A notice posted in the emergency department of Caracas’ Vargas Hospital on June 28 outlined a clear protocol. Any case involving a child had to be referred directly to IDENNA and the Municipal Council for the Rights of Children and Adolescents, both of which had staff stationed in the pediatric emergency unit. At the time, hospital staff and council officials reported that five children were being treated there.

The following day, the walls outside the emergency rooms at Pérez Carreño Hospital were covered with handwritten notices listing missing people and patients admitted after the earthquakes. Amid the crowds, Child Protection Council officials were on site but declined to speak to the press. An IDENNA staff member said 24 children were being treated at the hospital and that all were accompanied by their parents or legal guardians.

The atmosphere was quieter at the University Hospital of Caracas, where a few missing persons posters included QR codes linking to a Ministry of Health database of patients receiving treatment. There were no Child Protection Council officials stationed at the hospital.

The pediatric emergency department said no children were unaccompanied; however, a physician in the intensive care unit said a teenage girl, Yasbelis Daniela Cortez González, whose name does not appear in the Ministry of Health’s patient database, was there without her parents.

The doctor, who asked not to be identified for fear of reprisals, said he only hopes her family can find her.

“For years, public administration capacity had been declining,” says Lily Torres, president of Asonacop, “and a crisis like this only magnifies those weaknesses exponentially.”

She points to long-standing shortcomings in child protection councils before the disaster: limited office supplies, understaffed teams, and incomplete multidisciplinary units — the psychologists, social workers, and other specialists who should support protection officers in their daily work.

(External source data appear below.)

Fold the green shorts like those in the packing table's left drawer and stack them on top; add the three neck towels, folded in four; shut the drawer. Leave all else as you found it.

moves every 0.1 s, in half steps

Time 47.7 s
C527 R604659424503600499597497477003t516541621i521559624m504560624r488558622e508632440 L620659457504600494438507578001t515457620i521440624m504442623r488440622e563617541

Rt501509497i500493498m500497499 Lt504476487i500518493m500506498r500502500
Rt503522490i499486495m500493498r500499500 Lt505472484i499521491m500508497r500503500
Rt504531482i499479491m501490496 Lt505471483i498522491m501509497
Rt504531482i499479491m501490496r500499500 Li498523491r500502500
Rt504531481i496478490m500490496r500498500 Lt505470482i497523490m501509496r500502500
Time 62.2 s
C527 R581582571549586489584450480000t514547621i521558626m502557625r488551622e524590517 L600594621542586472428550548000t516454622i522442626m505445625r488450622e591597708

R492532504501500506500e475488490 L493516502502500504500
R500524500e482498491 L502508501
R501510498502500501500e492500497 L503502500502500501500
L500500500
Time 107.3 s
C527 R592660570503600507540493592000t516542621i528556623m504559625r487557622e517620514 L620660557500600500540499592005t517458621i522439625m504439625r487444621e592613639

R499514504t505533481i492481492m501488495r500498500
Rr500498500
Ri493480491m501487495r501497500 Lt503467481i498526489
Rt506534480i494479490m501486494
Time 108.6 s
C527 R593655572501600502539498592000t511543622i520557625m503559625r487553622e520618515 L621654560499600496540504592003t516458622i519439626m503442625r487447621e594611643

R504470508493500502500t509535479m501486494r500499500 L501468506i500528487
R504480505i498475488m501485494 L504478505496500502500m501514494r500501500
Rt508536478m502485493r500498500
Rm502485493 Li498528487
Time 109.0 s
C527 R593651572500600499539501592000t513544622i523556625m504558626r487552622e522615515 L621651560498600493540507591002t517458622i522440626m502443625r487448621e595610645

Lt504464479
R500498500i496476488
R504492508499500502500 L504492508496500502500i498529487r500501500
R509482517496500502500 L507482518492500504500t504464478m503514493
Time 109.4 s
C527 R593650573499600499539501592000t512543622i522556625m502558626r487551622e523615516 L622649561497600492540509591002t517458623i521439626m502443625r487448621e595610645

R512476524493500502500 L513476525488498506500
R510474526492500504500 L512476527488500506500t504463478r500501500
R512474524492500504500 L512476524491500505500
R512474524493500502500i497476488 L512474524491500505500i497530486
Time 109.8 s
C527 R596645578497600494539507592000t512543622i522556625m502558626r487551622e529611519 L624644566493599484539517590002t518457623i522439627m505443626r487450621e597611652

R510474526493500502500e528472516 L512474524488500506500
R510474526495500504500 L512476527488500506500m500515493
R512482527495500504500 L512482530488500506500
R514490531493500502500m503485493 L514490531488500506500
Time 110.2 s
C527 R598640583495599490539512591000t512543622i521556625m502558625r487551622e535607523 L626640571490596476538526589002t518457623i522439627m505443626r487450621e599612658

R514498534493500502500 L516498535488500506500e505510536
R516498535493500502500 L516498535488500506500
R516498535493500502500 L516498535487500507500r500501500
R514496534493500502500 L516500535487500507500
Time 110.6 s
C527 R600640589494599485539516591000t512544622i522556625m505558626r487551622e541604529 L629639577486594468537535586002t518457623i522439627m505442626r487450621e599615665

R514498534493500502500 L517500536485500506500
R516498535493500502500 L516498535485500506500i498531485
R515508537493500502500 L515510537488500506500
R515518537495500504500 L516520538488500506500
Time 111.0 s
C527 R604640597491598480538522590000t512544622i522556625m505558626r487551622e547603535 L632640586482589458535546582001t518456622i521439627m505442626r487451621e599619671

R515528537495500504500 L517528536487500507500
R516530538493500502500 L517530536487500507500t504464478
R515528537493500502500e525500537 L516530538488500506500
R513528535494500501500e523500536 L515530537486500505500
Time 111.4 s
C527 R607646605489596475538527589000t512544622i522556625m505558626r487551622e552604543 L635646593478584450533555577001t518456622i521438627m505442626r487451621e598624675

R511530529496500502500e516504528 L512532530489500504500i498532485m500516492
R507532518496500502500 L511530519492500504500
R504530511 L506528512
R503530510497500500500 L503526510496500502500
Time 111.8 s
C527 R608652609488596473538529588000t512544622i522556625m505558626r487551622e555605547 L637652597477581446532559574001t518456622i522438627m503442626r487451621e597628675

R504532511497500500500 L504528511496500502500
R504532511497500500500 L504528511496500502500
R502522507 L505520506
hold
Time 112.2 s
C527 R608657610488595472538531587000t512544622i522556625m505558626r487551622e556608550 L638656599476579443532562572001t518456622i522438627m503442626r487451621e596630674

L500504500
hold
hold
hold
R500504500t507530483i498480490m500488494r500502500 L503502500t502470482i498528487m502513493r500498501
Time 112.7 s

In response, Cecodap and REDHNNA recommend creating a national emergency coordination system to prevent responses from relying on improvisation. They propose a permanent platform where IDENNA, child protection councils, prosecutors, courts, health authorities, and civil society organizations can follow shared procedures, exchange information, and coordinate family reunification.

The organizations also stress that information itself is part of child protection. They call for official verification systems and regular updates to reduce misinformation and prevent further risks.